День и час - страница 8
Дядька стушевался.
Через приоткрытую дверь Сергею был виден только отчим. Сразу заострившийся нос, побелевшие скулы с выпершими желваками, неплотно прикрытые глаза — он сам-то лежал в кровати, как в гробу! Напрягшийся, бледный, ушедший теменем в подушку. Затравленный.

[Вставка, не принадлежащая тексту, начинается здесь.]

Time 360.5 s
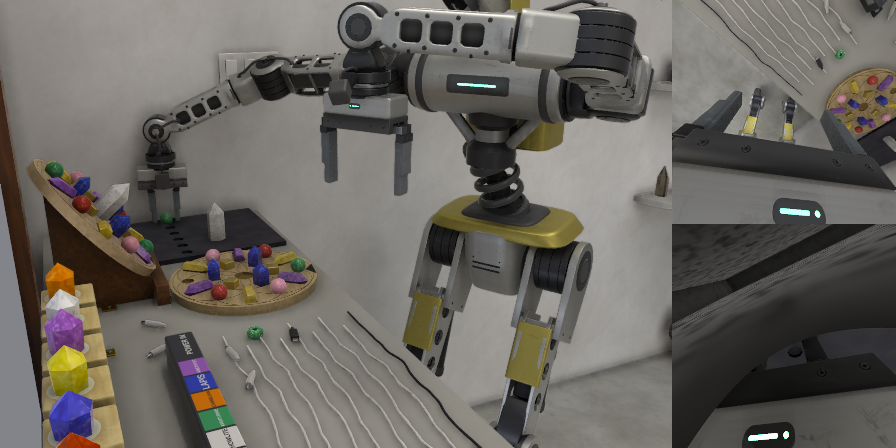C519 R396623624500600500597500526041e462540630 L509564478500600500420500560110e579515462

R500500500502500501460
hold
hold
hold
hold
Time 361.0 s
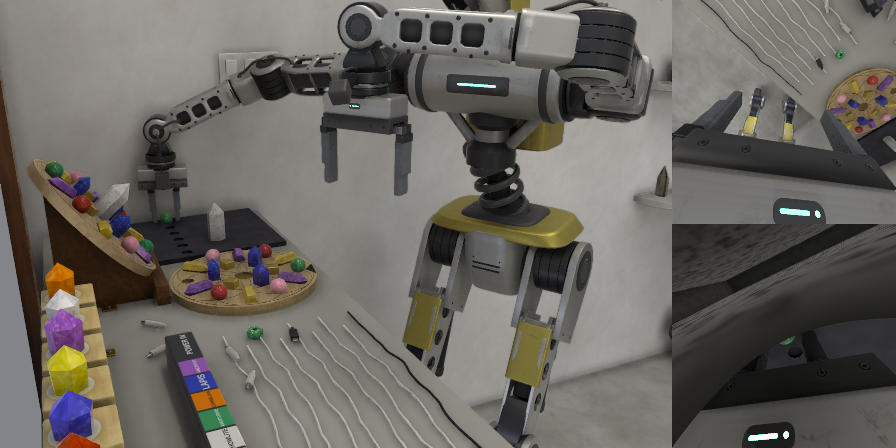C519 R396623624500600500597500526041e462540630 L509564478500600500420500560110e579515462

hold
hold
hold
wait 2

Дядьку Сергей видеть не мог — тот оставался за чертой дверного проема. В глубине души Сергей даже обрадовался этому. Ему стало обидно за дядьку. Там, где он должен стоять, было только молчание, сопенье, нерешительное переступание с ноги на ногу. Вполне возможно, что дядька и разродился бы чем-либо. Он был вовсе не робкого десятка, и Серегиному отчиму бы несдобровать. Но в самом зените паузы, выигранной, выуженной отчимом, в хате появилась мать. Она вошла в фуфайке с чуть подвернутыми и до лоска зализанными теленком рукавами, с доенкой в руке: подоила корову и направлялась к сепаратору. Еще не переступив порог, мать увидела и брата и мужа, поняла, что здесь происходит, оставив доенку, бросилась к брату, обняла его, обвила, заворковала: когда же это он приехал, как прошел, что она не увидела! Да и немудрено, что не увидела, в сарае возилась, у коровы, молочка сейчас парного попьем, завтрак сварганим. Как я за тобой, братка, соскучилась, а тебе, Василь Степаныч (короткий, быстрый взгляд на отчима), тоже хватит вылеживаться, вставать надо да бежать к Нюрке-продавщице, попросить по такому случаю бутылочку беленькой, окаянной.

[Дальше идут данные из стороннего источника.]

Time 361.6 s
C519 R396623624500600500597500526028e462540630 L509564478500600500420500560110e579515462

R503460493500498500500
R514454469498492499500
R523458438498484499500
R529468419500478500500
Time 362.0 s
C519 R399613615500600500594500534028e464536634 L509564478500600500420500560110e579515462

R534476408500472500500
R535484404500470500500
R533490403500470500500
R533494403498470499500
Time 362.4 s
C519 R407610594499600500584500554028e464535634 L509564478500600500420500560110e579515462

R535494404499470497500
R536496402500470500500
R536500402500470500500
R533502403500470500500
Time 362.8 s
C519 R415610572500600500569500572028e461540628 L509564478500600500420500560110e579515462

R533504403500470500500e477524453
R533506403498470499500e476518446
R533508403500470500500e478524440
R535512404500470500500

Василь Степанович вскочил — он принял игру моментально, тем более что речь зашла о бутылке. С дядькой было труднее: тот все мотал головой в поисках ускользнувшей препоны, которую необходимо было сокрушить, бодал пустоту. Стянув с него шапку, поднявшись на цыпочки, сестра долго, осторожно гладила эту все тише и тише бодавшуюся голову…
«Окаянная» — одно только слово и вырвалось.
То был еще не самый страшный день. Самым страшным, если не считать дня, когда матери не стало, когда умерла от тяжелой, стремительно развившейся болезни, был день другой.
Начало лета. Он с братьями ходил в лесополосу за тутовником и абрикосами. Места у них степные, даже пустынные, скудные. Никаких грибов, ягод, орехов. Единственное, что можно с о б и р а т ь, — это то, что растет в лесополосах, высаженных когда-то путем всеобщей повинности в рамках великого плана преобразования природы и разделявших совхозные поля на просторные четкие соты. Соты, в которых наливались, зрели, если не истреблялись суховеями, хлеба. А что в лесополосах? Тутовник, яблони-дички, абрикосы… Абрикосы! Кто-то дерзнул посадить их в этих гиблых местах (может, просто другого посадочного материала не было?), и какой же отрадой были они для детворы! Родили скупо — в полном соответствии со всем, что родилось в этой степи. Чтоб «набрать» их или просто полакомиться ими, приходилось прочесывать многие километры продольных и поперечных лесных полос. Продольных больше, и их называют просто «лесными»: «пошел в лесную». Поперечных, то есть параллельных селу, лесополос меньше, и если имеют в виду такую полосу, то говорят: «пошел в поперечную», «нашел в поперечной». Поперечные обильнее, потому что стоят п о п е р е к весенних талых вод.
Абрикосов мало. Они не доспевали, не додерживались до зрелости. Сохранялись, как правило, лишь на самых верхушках, поближе к солнцу, подальше от досужих глаз. Их надо сперва высмотреть, а потом еще, обдираясь в кровь, добраться до них. Они были д о б ы ч е й, эти абрикосы. И какой! — крупные, плоские, вроде как пришлепнутые с боков — так матери пришлепывают на клеенке или на дощечке только что слепленные пирожки (косточка внутри абрикоса тоже сплюснутая, как облизанная волной галечка). Развернешь ладонь — и вполовину ладошки светится, сочится сладким ароматом желтый, с красными подпалинами, с примятыми от твоего охотничьего усердия краями плод. Звезда, добытая с неба!
Порубленные в войну — топором войны — сады возрождались в селе трудно, медленно, спустя десятилетия, и посадочный материал для них давали лесополосы. В первую очередь — абрикосы. Они приходили из степи и становились под окнами.